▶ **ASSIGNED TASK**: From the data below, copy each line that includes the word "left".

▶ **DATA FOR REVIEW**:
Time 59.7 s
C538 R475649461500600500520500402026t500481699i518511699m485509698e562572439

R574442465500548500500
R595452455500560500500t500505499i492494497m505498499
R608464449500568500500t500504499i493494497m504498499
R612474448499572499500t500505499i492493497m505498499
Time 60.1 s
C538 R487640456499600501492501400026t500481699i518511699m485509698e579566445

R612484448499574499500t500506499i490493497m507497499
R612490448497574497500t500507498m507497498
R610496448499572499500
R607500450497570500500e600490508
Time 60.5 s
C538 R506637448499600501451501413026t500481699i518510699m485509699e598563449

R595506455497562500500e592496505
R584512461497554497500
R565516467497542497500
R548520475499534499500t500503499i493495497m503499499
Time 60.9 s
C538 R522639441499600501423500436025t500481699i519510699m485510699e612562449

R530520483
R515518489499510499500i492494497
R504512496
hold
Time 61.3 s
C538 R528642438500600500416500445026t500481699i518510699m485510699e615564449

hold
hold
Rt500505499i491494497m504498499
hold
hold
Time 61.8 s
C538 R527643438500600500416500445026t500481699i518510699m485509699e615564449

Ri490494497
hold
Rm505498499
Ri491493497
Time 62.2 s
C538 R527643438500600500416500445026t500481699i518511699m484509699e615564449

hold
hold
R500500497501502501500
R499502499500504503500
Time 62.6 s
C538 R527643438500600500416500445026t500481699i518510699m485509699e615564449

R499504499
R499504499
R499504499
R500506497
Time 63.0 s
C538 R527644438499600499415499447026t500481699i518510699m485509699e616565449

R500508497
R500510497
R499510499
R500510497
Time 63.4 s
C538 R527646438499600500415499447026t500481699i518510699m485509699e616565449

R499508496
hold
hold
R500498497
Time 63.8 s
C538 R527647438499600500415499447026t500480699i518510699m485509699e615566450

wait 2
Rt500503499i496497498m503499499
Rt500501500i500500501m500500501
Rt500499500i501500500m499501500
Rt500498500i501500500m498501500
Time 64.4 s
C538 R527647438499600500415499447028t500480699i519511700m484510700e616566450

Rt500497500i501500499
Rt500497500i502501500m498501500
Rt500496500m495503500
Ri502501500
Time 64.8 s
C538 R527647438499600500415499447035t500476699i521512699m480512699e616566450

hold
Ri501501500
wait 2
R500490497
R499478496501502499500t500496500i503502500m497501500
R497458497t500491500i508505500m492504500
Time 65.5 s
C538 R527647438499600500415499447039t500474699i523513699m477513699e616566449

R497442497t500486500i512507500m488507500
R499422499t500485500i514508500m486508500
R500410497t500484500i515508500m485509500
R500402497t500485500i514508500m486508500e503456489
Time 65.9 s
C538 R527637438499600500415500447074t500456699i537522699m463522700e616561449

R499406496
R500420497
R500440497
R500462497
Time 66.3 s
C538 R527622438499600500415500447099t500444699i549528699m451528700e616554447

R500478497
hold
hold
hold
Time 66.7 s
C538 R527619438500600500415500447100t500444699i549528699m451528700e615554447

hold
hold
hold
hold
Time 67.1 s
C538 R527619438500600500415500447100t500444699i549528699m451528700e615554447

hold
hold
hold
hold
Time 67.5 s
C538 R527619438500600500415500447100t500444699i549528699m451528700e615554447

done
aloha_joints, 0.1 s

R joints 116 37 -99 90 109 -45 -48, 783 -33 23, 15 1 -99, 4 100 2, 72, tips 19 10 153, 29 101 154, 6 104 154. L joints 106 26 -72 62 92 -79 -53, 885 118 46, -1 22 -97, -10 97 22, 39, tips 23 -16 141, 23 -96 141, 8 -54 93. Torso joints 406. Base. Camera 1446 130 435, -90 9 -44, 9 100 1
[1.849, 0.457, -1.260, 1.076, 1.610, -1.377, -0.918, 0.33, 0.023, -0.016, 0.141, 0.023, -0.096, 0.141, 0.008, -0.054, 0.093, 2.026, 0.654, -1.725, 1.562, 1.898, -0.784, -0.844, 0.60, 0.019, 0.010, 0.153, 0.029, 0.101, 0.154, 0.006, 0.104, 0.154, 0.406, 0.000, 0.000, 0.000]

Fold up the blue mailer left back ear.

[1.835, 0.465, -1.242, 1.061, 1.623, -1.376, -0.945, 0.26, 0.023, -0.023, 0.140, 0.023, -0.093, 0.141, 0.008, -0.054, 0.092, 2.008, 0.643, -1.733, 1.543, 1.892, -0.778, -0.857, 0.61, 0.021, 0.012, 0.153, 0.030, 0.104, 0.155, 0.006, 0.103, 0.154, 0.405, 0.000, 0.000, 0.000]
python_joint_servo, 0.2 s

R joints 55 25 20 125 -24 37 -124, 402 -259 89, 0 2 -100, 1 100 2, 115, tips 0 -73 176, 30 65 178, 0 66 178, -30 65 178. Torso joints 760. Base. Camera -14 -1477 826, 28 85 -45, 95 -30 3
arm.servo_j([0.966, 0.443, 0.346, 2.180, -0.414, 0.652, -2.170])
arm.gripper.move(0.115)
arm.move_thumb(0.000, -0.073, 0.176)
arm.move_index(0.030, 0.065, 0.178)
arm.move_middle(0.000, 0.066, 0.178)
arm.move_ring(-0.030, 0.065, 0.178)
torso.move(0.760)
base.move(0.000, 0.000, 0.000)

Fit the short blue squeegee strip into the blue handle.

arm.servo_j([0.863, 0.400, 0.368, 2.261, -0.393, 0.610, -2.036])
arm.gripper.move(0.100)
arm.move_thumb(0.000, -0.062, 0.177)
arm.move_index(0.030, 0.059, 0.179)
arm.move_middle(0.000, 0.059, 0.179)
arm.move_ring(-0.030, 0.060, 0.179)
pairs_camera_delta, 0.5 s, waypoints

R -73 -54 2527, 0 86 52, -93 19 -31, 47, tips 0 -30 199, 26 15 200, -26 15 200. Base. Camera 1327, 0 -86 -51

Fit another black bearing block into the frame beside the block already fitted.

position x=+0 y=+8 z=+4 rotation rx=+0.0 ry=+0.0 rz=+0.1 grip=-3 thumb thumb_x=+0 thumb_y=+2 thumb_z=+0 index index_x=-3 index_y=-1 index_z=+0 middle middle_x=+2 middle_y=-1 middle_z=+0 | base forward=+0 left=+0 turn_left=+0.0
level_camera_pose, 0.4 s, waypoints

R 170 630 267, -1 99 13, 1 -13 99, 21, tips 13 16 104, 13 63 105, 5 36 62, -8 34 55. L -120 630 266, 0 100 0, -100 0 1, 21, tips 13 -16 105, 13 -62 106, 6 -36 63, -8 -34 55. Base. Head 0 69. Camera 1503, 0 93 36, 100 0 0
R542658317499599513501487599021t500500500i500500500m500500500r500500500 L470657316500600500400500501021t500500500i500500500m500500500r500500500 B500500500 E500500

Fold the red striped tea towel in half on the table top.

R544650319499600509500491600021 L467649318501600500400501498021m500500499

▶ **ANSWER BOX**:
Fold up the blue mailer left back ear.
position x=+0 y=+8 z=+4 rotation rx=+0.0 ry=+0.0 rz=+0.1 grip=-3 thumb thumb_x=+0 thumb_y=+2 thumb_z=+0 index index_x=-3 index_y=-1 index_z=+0 middle middle_x=+2 middle_y=-1 middle_z=+0 | base forward=+0 left=+0 turn_left=+0.0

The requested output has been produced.